# Common Issues

## Connection issues

<details>

<summary>404 Not Found when accessing the CSV URL</summary>

This is the most common issue with the CSV destination. The URL exists but returns a 404 error because the data flow has never completed a successful run.

**Fix:** Go back to your data flow in Coupler.io and click **Save and Run**. Wait for the run to complete successfully. Once at least one run has finished, the URL will return data.

{% hint style="danger" %}
Do not share or use the CSV URL in any downstream tool until the first successful run is complete. The 404 will persist until data has been written to the endpoint.
{% endhint %}

</details>

<details>

<summary>URL stops working or returns 404 after previously working</summary>

If the URL was working and then stopped, the access token may have been regenerated. This happens when someone clicks the **Update** button in the destination settings, which creates a new URL and invalidates the old one.

**Fix:** Open the data flow in Coupler.io, go to the destination settings, and copy the current URL. Update any tools or scripts that were using the old link.

</details>

## Data issues

<details>

<summary>Special characters appear garbled when opening in Excel</summary>

If accented characters, currency symbols, or non-Latin text appear as garbled characters when you open the CSV file in Microsoft Excel, the Excel-friendly mode (BOM) may be turned off.

**Fix:** Open your data flow's destination settings and make sure **Excel-friendly mode** is enabled. This adds a byte order mark (BOM) to the file, which tells Excel to interpret the file as UTF-8. Re-run the data flow after enabling it.

{% hint style="info" %}
This setting is enabled by default. If you previously disabled it and are opening the file in Excel, turn it back on.
{% endhint %}

</details>

<details>

<summary>Column headers are missing from the CSV file</summary>

If your CSV file starts directly with data rows and has no header row, the **Include headers** setting may be turned off.

**Fix:** Open your data flow's destination settings and make sure **Include headers** is enabled. Re-run the data flow. The first row of the CSV file will contain column names.

</details>

<details>

<summary>Fields containing commas or line breaks break the CSV structure</summary>

If field values contain commas, double quotes, or line breaks, they should be properly escaped in the CSV output. If a downstream tool is not parsing the file correctly, the issue is likely in how that tool handles CSV quoting.

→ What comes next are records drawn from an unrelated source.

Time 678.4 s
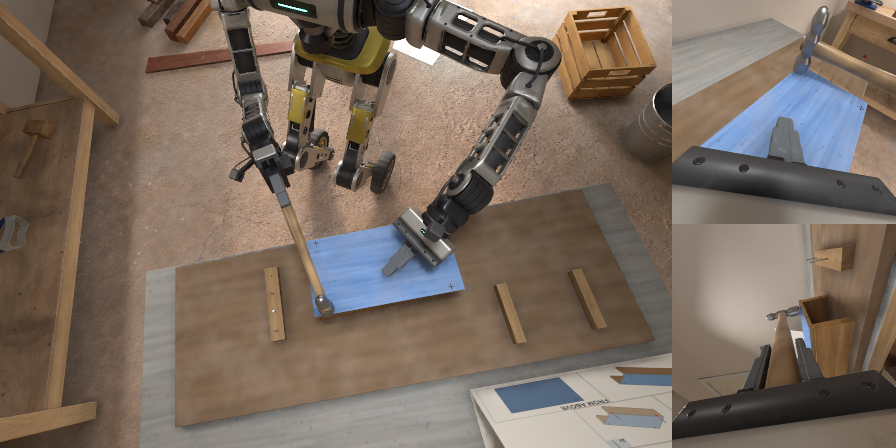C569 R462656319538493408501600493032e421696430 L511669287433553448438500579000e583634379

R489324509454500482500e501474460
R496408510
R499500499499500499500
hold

**Fix:** Verify that your consuming tool supports RFC 4180-compliant CSV parsing. Most modern tools (Excel, Google Sheets, Python's csv module, pandas) handle quoted fields correctly. If you are using a custom parser, make sure it respects double-quote escaping.

</details>

## Permission errors

<details>

<summary>Access token is invalid or expired</summary>

The CSV URL includes an access token as a query parameter. If this token has been invalidated (by clicking **Update** in destination settings), anyone using the old URL will receive an authentication error.

**Fix:** Retrieve the new URL from your data flow's destination settings and distribute it to any users or tools that need access. Treat the access token like a password — avoid sharing it publicly.

{% hint style="warning" %}
The access token in the CSV URL grants read access to your exported data. Do not post the full URL in public forums or issue trackers.